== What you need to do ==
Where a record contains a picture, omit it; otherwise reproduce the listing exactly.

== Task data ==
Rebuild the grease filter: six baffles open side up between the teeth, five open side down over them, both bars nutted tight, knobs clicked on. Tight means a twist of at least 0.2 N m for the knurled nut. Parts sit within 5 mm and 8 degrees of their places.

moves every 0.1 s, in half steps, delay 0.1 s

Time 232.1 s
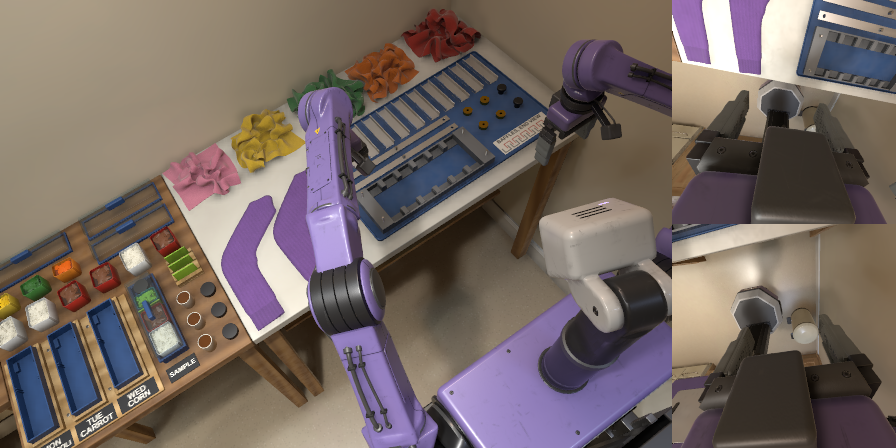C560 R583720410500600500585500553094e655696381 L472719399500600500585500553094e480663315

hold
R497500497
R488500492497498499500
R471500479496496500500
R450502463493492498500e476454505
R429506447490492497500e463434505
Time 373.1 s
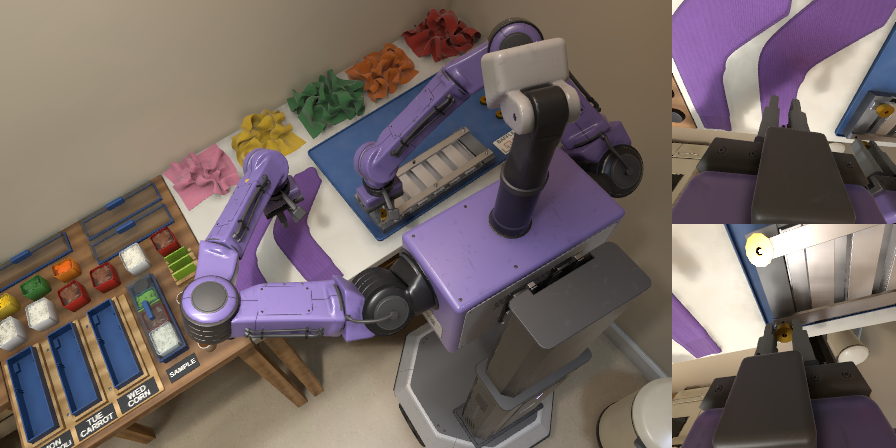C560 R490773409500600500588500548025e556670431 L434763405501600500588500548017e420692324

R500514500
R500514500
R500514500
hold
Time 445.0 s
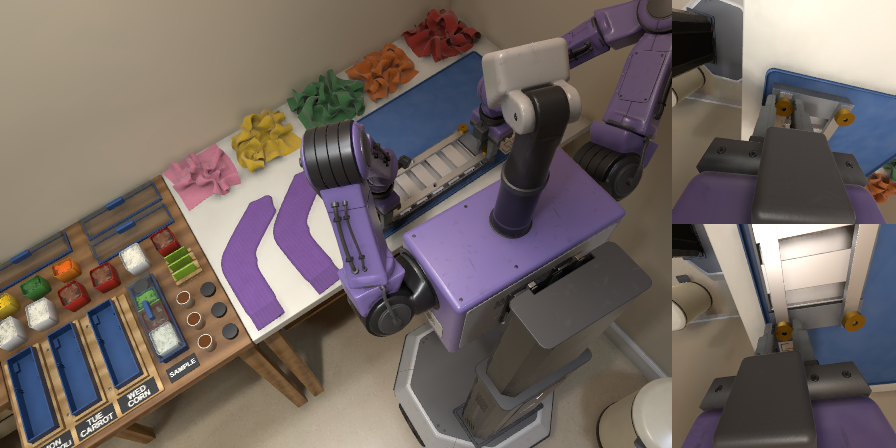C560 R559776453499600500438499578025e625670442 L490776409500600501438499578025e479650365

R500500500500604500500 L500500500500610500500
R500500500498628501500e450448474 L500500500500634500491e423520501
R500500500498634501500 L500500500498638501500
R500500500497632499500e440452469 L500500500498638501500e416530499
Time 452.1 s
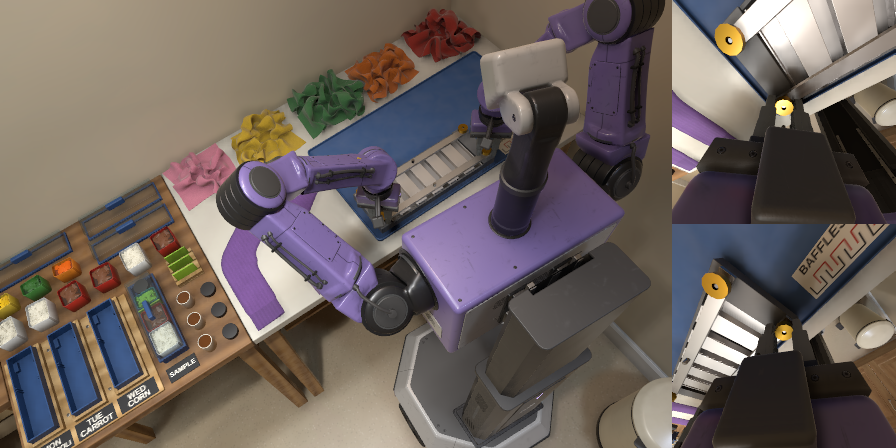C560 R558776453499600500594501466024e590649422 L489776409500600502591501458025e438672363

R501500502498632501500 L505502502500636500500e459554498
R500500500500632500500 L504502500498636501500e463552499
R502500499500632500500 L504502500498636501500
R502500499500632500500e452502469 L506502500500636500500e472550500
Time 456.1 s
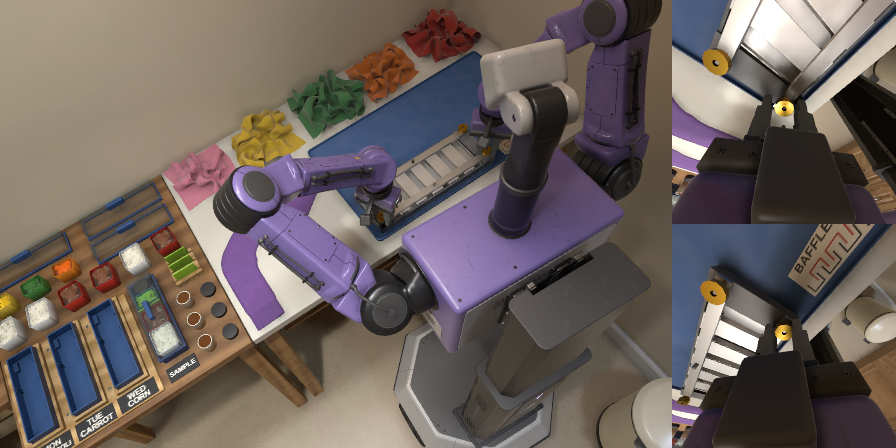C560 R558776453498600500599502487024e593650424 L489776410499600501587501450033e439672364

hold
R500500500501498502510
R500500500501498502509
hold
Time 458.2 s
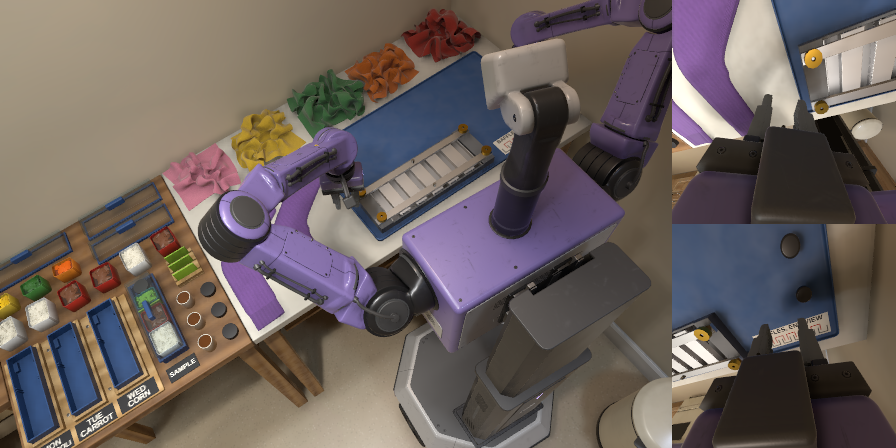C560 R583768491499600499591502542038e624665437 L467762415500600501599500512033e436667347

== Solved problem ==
Rebuild the grease filter: six baffles open side up between the teeth, five open side down over them, both bars nutted tight, knobs clicked on. Tight means a twist of at least 0.2 N m for the knurled nut. Parts sit within 5 mm and 8 degrees of their places.

moves every 0.1 s, in half steps, delay 0.1 s

Time 232.1 s
C560 R583720410500600500585500553094e655696381 L472719399500600500585500553094e480663315

hold
R497500497
R488500492497498499500
R471500479496496500500
R450502463493492498500e476454505
R429506447490492497500e463434505
Time 373.1 s
C560 R490773409500600500588500548025e556670431 L434763405501600500588500548017e420692324

R500514500
R500514500
R500514500
hold
Time 445.0 s
C560 R559776453499600500438499578025e625670442 L490776409500600501438499578025e479650365

R500500500500604500500 L500500500500610500500
R500500500498628501500e450448474 L500500500500634500491e423520501
R500500500498634501500 L500500500498638501500
R500500500497632499500e440452469 L500500500498638501500e416530499
Time 452.1 s
C560 R558776453499600500594501466024e590649422 L489776409500600502591501458025e438672363

R501500502498632501500 L505502502500636500500e459554498
R500500500500632500500 L504502500498636501500e463552499
R502500499500632500500 L504502500498636501500
R502500499500632500500e452502469 L506502500500636500500e472550500
Time 456.1 s
C560 R558776453498600500599502487024e593650424 L489776410499600501587501450033e439672364

hold
R500500500501498502510
R500500500501498502509
hold
Time 458.2 s
C560 R583768491499600499591502542038e624665437 L467762415500600501599500512033e436667347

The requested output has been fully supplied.